Au-delà des aspects légaux, la confiance suscitée et maintenue entre les citoyens d’un Etat reste un ciment nécessaire au succès de tout projet commun : confiance dans les institutions, confiance dans le système judiciaire, confiance dans système législatif, confiance dans le gouvernement qui exerce la souveraineté au quotidien. La confiance peut-être assurée si les citoyens réalisent que les changements positifs effectués sont irréversibles. La situation sociopolitique récente de la Côte d’Ivoire semble requérir les changements suivants : (i) la mise en oeuvre des reformes institutionnelles adoptees par le referendum de 2000; (ii) une clarification de la politique de decentralisation; (iii) et la moralisation de la l’administration publique.

i) Tout d’abord, la mise en œuvre des réformes institutionnelles incluses dans la nouvelle constitution. Le financement de ces reformes pourrait se faire en collaboration avec la Banque Mondiale et l’Union Européenne qui ont des lignes de crédit destinées aux reformes institutionnelles des pays en développement. Cette mesure mettra à la disposition des ivoiriens des institutions plus dignes de confiance (car l’émanation de la nouvelle constitution votée majoritairement) et surtout irréversible du fait de l’ancrage avec certaine institutions internationales.

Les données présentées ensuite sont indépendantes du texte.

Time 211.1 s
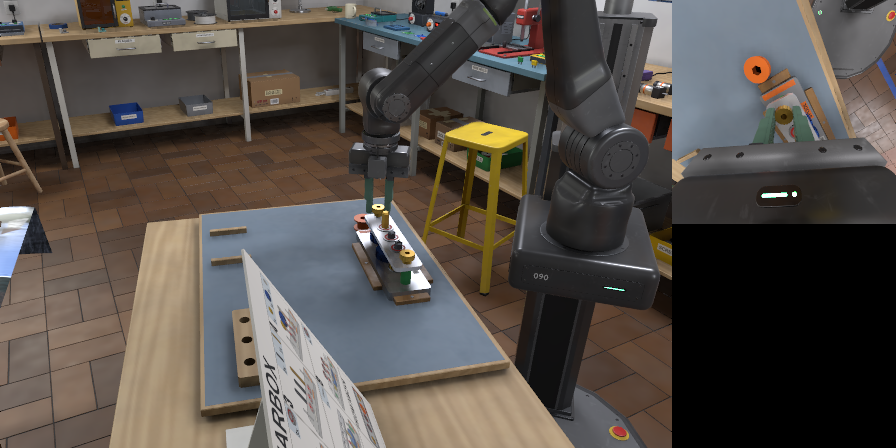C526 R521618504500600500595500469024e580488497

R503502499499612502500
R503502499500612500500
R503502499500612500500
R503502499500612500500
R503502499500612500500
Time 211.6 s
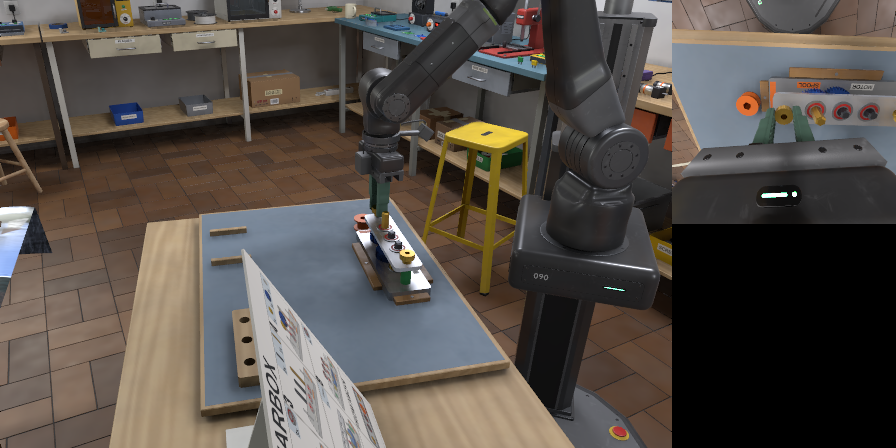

ii)  Ensuite, il faudrait accompagner le processus de décentralisation en clarifiant et diversifiant les sources de financement par le développement d’une fiscalité des régions compatible avec la fiscalité nationale, par le développement de projets avec les institutions multilatérales ayant des lignes de crédit destinées à appuyer les processus de décentralisation des pays en développement, par la promotion de jumelages Nord-Sud entre villes, départements et régions et l’implication de la diaspora ivoirienne en établissant et opérationnalisant un Bureau des Ivoiriens de l’Etranger. Cette mesure mettra à la disposition des conseils généraux des fonds en plus de la dotation du budget de l’Etat pour mener à bien les projets de développement régional.

iii) Enfin, il faudrait moraliser l’administration publique, la police nationale et la gendarmerie en luttant effectivement contre le racket et la corruption sous toutes ses formes par la création d’un Observatoire des Mauvaises Pratiques au pouvoir de sanction réel qui sera aussi chargé de la lutte anti-corruption. Cette mesure restaurera la confiance des citoyens en l’administration publique et aux gouvernants et réduira les distorsions de redistribution induites par la corruption.